Western Parks and Markets mobilizes to clear debris after cold front
MONTEGO BAY, St James — Western Parks and Markets (WPM) will on Tuesday reroute some of its resources to start cleaning up debris dumped on the shoreline of a number of parishes during last week’s heavy rain and winds that accompanied a cold front.
“We’ll be starting the clean-up in sections of Montego Bay. Already we have deployed members of the sanitation crew to begin to bag the garbage along the shoreline and we intend, tomorrow, to divert some of our resources such as trucks to the clean-up sites,” Edward Muir, regional manager for the National Solid Waste Management Authority (NSWMA) told Observer Online on Monday.
“It will impact some of the work that we do. When a situation like this presents itself, the sea will wash the garbage over and as a result of that we have to divert our limited resources in order to have those areas clean,” he lamented.
In addition to work planned for Montego Bay, WPM — which is a regional arm of the NSWMA— will also be cleaning up debris along the coastlines of Westmoreland, Hanover and Trelawny.
Between last Monday and Thursday, adverse weather wreaked havoc in those parishes and sections of St Ann. Roads were eroded, sea walls damaged and several businesses — many in the tourism sector— were left counting their losses.
On Saturday, Prime Minister Andrew Holness told journalists that it appears that it would take a long-term effort and billions of dollars to repair the damage left to the infrastructure.

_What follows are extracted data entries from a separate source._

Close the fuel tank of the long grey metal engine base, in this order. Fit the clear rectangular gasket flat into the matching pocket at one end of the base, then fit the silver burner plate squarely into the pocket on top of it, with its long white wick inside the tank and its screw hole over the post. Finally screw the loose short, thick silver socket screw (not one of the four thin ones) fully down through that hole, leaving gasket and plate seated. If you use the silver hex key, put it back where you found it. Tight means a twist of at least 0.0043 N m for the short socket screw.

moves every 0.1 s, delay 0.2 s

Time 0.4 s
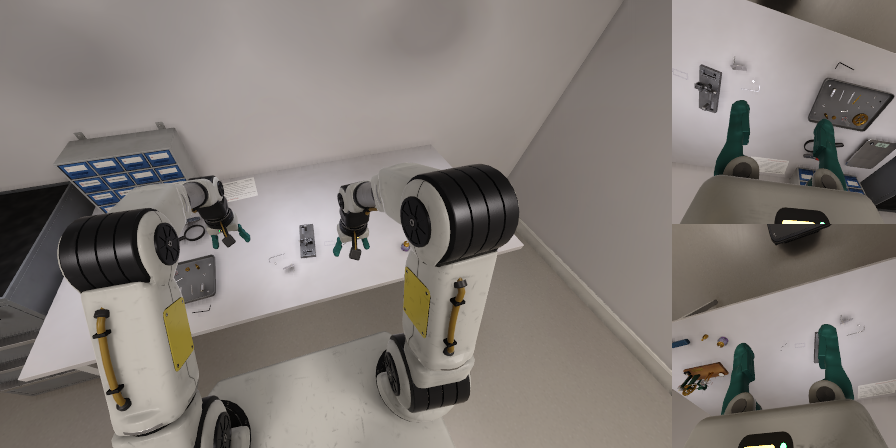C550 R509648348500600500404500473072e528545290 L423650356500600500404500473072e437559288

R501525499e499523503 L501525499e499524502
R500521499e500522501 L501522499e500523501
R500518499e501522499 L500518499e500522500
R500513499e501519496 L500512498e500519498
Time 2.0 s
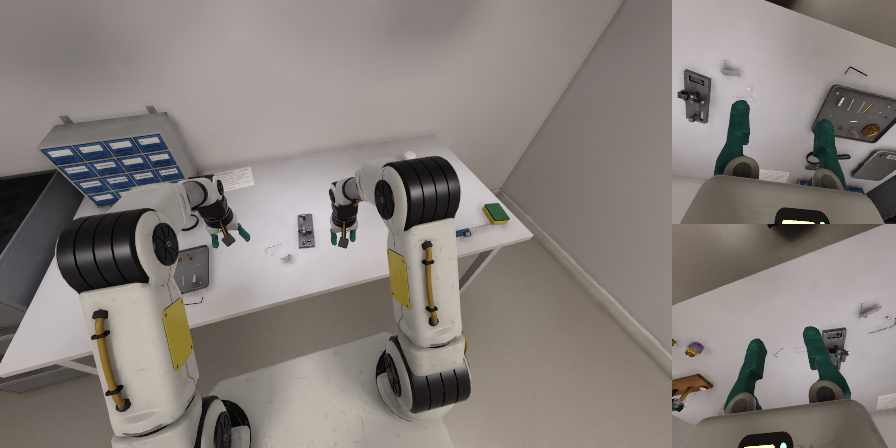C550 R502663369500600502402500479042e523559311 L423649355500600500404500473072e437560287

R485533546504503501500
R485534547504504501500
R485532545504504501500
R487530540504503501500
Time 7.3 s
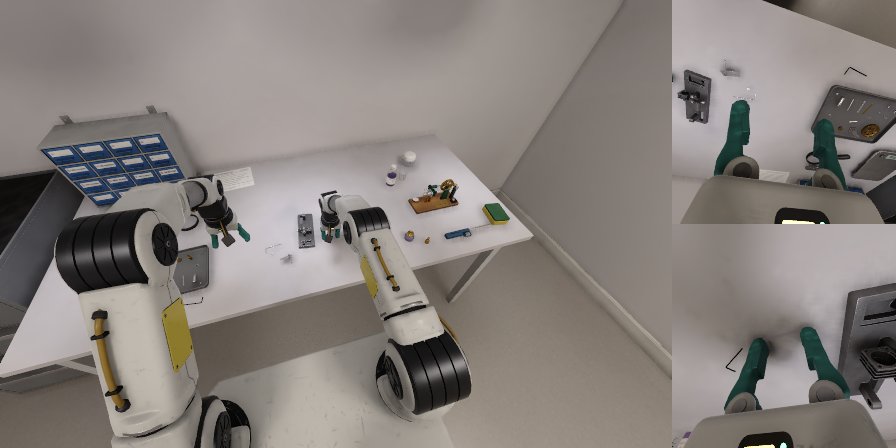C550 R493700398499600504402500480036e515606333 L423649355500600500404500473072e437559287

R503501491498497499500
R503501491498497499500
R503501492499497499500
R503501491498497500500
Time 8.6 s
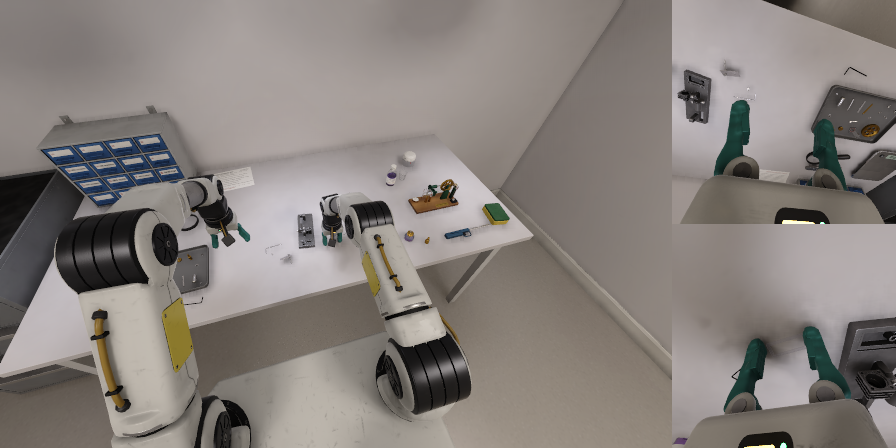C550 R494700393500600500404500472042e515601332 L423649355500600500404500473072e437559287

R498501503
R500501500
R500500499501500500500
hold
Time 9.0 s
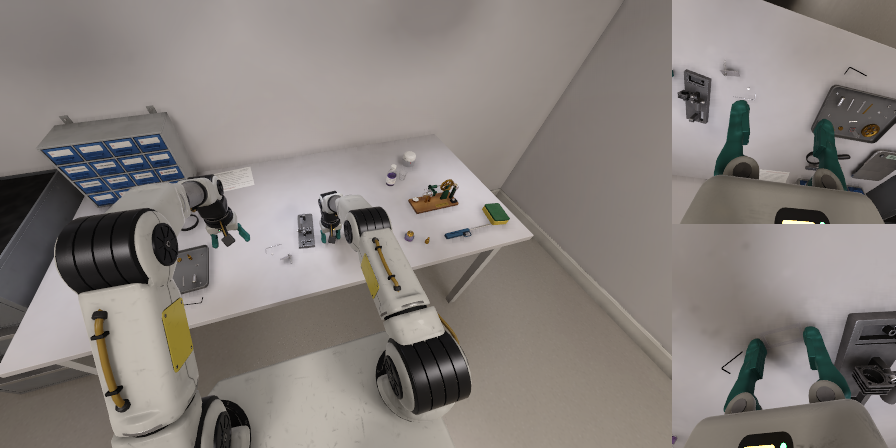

However, there has been one unexpected positive from the adverse weather. According to executive director of the Montego Bay Marine Park, Hugh Shim, the reefs have gotten a good cleaning.
“I haven’t gotten a chance to go back out to snorkel or the glass bottom boat, but I hear the fishermen saying the reefs are much cleaner and you hardly see any garbage out there,” he told Observer Online.
He stressed, however, that the ideal scenario would be for the reefs to be free of debris at all times.
“The good thing is that it came out of the sea. It’s like the sea cleaning itself but we can’t always depend on that; individuals need to be responsible,” Shim urged.